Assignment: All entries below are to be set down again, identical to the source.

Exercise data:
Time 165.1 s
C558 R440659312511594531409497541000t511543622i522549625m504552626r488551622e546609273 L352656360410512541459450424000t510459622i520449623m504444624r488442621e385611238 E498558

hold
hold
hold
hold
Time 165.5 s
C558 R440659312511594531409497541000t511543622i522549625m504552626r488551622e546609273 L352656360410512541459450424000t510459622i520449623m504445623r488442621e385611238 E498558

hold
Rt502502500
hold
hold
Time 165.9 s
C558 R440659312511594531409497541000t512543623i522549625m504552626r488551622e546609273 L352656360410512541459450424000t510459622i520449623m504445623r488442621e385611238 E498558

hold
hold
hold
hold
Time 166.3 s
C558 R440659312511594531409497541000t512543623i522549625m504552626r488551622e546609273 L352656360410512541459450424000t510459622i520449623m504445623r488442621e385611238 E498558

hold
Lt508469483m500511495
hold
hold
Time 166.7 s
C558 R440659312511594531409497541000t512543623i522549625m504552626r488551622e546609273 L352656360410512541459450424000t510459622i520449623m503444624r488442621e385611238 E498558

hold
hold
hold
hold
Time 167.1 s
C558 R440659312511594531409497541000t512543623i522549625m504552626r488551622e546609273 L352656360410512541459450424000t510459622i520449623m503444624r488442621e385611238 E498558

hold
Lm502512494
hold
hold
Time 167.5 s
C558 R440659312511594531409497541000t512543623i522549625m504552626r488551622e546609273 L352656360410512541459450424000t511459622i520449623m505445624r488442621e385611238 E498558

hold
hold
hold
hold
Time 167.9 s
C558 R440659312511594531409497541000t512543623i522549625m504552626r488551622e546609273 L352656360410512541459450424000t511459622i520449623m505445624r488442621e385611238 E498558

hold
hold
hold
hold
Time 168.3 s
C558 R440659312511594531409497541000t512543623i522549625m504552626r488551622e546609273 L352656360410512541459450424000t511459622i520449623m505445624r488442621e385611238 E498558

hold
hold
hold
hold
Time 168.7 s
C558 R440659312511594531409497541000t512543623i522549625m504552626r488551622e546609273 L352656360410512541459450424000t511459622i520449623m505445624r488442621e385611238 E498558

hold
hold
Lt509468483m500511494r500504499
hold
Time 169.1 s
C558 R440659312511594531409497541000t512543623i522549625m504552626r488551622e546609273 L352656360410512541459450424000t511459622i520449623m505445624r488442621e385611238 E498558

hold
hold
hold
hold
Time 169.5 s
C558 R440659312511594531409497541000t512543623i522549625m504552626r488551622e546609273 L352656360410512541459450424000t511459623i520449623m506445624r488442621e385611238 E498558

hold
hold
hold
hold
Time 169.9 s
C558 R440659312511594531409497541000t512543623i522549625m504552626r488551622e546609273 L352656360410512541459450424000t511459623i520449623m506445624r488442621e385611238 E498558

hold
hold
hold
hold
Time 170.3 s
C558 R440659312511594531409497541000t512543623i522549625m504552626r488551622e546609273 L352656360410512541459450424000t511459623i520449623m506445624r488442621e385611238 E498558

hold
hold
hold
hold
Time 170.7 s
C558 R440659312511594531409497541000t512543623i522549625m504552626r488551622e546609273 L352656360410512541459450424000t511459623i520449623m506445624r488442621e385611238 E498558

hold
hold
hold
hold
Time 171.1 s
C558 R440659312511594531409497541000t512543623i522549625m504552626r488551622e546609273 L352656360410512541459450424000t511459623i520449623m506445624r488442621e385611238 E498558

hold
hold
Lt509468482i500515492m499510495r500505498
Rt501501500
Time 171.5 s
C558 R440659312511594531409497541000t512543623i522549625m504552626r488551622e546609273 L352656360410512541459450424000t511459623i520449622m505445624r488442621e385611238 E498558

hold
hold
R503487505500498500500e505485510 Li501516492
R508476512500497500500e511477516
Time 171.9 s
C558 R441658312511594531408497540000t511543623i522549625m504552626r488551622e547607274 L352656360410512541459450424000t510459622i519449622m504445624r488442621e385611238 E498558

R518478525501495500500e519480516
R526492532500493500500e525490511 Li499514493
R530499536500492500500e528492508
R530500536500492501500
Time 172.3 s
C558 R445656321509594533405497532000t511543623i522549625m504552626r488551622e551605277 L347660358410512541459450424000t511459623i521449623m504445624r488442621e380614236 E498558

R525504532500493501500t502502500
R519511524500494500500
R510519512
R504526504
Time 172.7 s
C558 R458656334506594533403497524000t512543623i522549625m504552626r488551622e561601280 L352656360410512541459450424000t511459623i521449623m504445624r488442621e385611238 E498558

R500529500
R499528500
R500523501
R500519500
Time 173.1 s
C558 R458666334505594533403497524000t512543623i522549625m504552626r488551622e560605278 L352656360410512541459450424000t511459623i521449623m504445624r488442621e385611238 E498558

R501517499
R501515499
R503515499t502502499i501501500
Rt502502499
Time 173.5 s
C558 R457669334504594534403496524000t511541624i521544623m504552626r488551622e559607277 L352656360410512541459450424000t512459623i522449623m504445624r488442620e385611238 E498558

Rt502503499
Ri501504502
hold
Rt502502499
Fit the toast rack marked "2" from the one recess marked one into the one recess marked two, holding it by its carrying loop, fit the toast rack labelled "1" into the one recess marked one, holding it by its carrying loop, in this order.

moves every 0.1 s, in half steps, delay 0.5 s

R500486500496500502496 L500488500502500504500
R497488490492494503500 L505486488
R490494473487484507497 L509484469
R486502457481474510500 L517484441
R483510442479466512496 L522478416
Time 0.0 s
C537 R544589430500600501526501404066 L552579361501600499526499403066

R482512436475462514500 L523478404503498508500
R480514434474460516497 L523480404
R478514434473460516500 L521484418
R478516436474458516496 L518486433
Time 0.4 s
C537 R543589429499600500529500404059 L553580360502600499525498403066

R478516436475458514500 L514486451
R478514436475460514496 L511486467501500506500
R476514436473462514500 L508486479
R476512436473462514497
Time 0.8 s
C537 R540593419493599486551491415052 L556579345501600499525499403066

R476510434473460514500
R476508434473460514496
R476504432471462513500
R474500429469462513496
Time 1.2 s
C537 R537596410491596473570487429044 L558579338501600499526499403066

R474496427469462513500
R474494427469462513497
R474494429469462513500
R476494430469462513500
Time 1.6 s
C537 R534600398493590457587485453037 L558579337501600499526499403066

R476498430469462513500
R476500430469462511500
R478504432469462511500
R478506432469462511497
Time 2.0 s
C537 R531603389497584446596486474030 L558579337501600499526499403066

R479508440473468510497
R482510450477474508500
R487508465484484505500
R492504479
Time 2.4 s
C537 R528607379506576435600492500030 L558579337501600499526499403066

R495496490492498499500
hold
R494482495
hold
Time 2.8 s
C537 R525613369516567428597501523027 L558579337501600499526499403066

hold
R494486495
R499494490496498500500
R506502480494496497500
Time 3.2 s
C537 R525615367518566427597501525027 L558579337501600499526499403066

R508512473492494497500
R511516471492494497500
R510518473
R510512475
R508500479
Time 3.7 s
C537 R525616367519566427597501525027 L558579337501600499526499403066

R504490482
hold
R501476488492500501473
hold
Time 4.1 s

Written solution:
Time 165.1 s
C558 R440659312511594531409497541000t511543622i522549625m504552626r488551622e546609273 L352656360410512541459450424000t510459622i520449623m504444624r488442621e385611238 E498558

hold
hold
hold
hold
Time 165.5 s
C558 R440659312511594531409497541000t511543622i522549625m504552626r488551622e546609273 L352656360410512541459450424000t510459622i520449623m504445623r488442621e385611238 E498558

hold
Rt502502500
hold
hold
Time 165.9 s
C558 R440659312511594531409497541000t512543623i522549625m504552626r488551622e546609273 L352656360410512541459450424000t510459622i520449623m504445623r488442621e385611238 E498558

hold
hold
hold
hold
Time 166.3 s
C558 R440659312511594531409497541000t512543623i522549625m504552626r488551622e546609273 L352656360410512541459450424000t510459622i520449623m504445623r488442621e385611238 E498558

hold
Lt508469483m500511495
hold
hold
Time 166.7 s
C558 R440659312511594531409497541000t512543623i522549625m504552626r488551622e546609273 L352656360410512541459450424000t510459622i520449623m503444624r488442621e385611238 E498558

hold
hold
hold
hold
Time 167.1 s
C558 R440659312511594531409497541000t512543623i522549625m504552626r488551622e546609273 L352656360410512541459450424000t510459622i520449623m503444624r488442621e385611238 E498558

hold
Lm502512494
hold
hold
Time 167.5 s
C558 R440659312511594531409497541000t512543623i522549625m504552626r488551622e546609273 L352656360410512541459450424000t511459622i520449623m505445624r488442621e385611238 E498558

hold
hold
hold
hold
Time 167.9 s
C558 R440659312511594531409497541000t512543623i522549625m504552626r488551622e546609273 L352656360410512541459450424000t511459622i520449623m505445624r488442621e385611238 E498558

hold
hold
hold
hold
Time 168.3 s
C558 R440659312511594531409497541000t512543623i522549625m504552626r488551622e546609273 L352656360410512541459450424000t511459622i520449623m505445624r488442621e385611238 E498558

hold
hold
hold
hold
Time 168.7 s
C558 R440659312511594531409497541000t512543623i522549625m504552626r488551622e546609273 L352656360410512541459450424000t511459622i520449623m505445624r488442621e385611238 E498558

hold
hold
Lt509468483m500511494r500504499
hold
Time 169.1 s
C558 R440659312511594531409497541000t512543623i522549625m504552626r488551622e546609273 L352656360410512541459450424000t511459622i520449623m505445624r488442621e385611238 E498558

hold
hold
hold
hold
Time 169.5 s
C558 R440659312511594531409497541000t512543623i522549625m504552626r488551622e546609273 L352656360410512541459450424000t511459623i520449623m506445624r488442621e385611238 E498558

hold
hold
hold
hold
Time 169.9 s
C558 R440659312511594531409497541000t512543623i522549625m504552626r488551622e546609273 L352656360410512541459450424000t511459623i520449623m506445624r488442621e385611238 E498558

hold
hold
hold
hold
Time 170.3 s
C558 R440659312511594531409497541000t512543623i522549625m504552626r488551622e546609273 L352656360410512541459450424000t511459623i520449623m506445624r488442621e385611238 E498558

hold
hold
hold
hold
Time 170.7 s
C558 R440659312511594531409497541000t512543623i522549625m504552626r488551622e546609273 L352656360410512541459450424000t511459623i520449623m506445624r488442621e385611238 E498558

hold
hold
hold
hold
Time 171.1 s
C558 R440659312511594531409497541000t512543623i522549625m504552626r488551622e546609273 L352656360410512541459450424000t511459623i520449623m506445624r488442621e385611238 E498558

hold
hold
Lt509468482i500515492m499510495r500505498
Rt501501500
Time 171.5 s
C558 R440659312511594531409497541000t512543623i522549625m504552626r488551622e546609273 L352656360410512541459450424000t511459623i520449622m505445624r488442621e385611238 E498558

hold
hold
R503487505500498500500e505485510 Li501516492
R508476512500497500500e511477516
Time 171.9 s
C558 R441658312511594531408497540000t511543623i522549625m504552626r488551622e547607274 L352656360410512541459450424000t510459622i519449622m504445624r488442621e385611238 E498558

R518478525501495500500e519480516
R526492532500493500500e525490511 Li499514493
R530499536500492500500e528492508
R530500536500492501500
Time 172.3 s
C558 R445656321509594533405497532000t511543623i522549625m504552626r488551622e551605277 L347660358410512541459450424000t511459623i521449623m504445624r488442621e380614236 E498558

R525504532500493501500t502502500
R519511524500494500500
R510519512
R504526504
Time 172.7 s
C558 R458656334506594533403497524000t512543623i522549625m504552626r488551622e561601280 L352656360410512541459450424000t511459623i521449623m504445624r488442621e385611238 E498558

R500529500
R499528500
R500523501
R500519500
Time 173.1 s
C558 R458666334505594533403497524000t512543623i522549625m504552626r488551622e560605278 L352656360410512541459450424000t511459623i521449623m504445624r488442621e385611238 E498558

R501517499
R501515499
R503515499t502502499i501501500
Rt502502499
Time 173.5 s
C558 R457669334504594534403496524000t511541624i521544623m504552626r488551622e559607277 L352656360410512541459450424000t512459623i522449623m504445624r488442620e385611238 E498558

Rt502503499
Ri501504502
hold
Rt502502499
Fit the toast rack marked "2" from the one recess marked one into the one recess marked two, holding it by its carrying loop, fit the toast rack labelled "1" into the one recess marked one, holding it by its carrying loop, in this order.

moves every 0.1 s, in half steps, delay 0.5 s

R500486500496500502496 L500488500502500504500
R497488490492494503500 L505486488
R490494473487484507497 L509484469
R486502457481474510500 L517484441
R483510442479466512496 L522478416
Time 0.0 s
C537 R544589430500600501526501404066 L552579361501600499526499403066

R482512436475462514500 L523478404503498508500
R480514434474460516497 L523480404
R478514434473460516500 L521484418
R478516436474458516496 L518486433
Time 0.4 s
C537 R543589429499600500529500404059 L553580360502600499525498403066

R478516436475458514500 L514486451
R478514436475460514496 L511486467501500506500
R476514436473462514500 L508486479
R476512436473462514497
Time 0.8 s
C537 R540593419493599486551491415052 L556579345501600499525499403066

R476510434473460514500
R476508434473460514496
R476504432471462513500
R474500429469462513496
Time 1.2 s
C537 R537596410491596473570487429044 L558579338501600499526499403066

R474496427469462513500
R474494427469462513497
R474494429469462513500
R476494430469462513500
Time 1.6 s
C537 R534600398493590457587485453037 L558579337501600499526499403066

R476498430469462513500
R476500430469462511500
R478504432469462511500
R478506432469462511497
Time 2.0 s
C537 R531603389497584446596486474030 L558579337501600499526499403066

R479508440473468510497
R482510450477474508500
R487508465484484505500
R492504479
Time 2.4 s
C537 R528607379506576435600492500030 L558579337501600499526499403066

R495496490492498499500
hold
R494482495
hold
Time 2.8 s
C537 R525613369516567428597501523027 L558579337501600499526499403066

hold
R494486495
R499494490496498500500
R506502480494496497500
Time 3.2 s
C537 R525615367518566427597501525027 L558579337501600499526499403066

R508512473492494497500
R511516471492494497500
R510518473
R510512475
R508500479
Time 3.7 s
C537 R525616367519566427597501525027 L558579337501600499526499403066

R504490482
hold
R501476488492500501473
hold
Time 4.1 s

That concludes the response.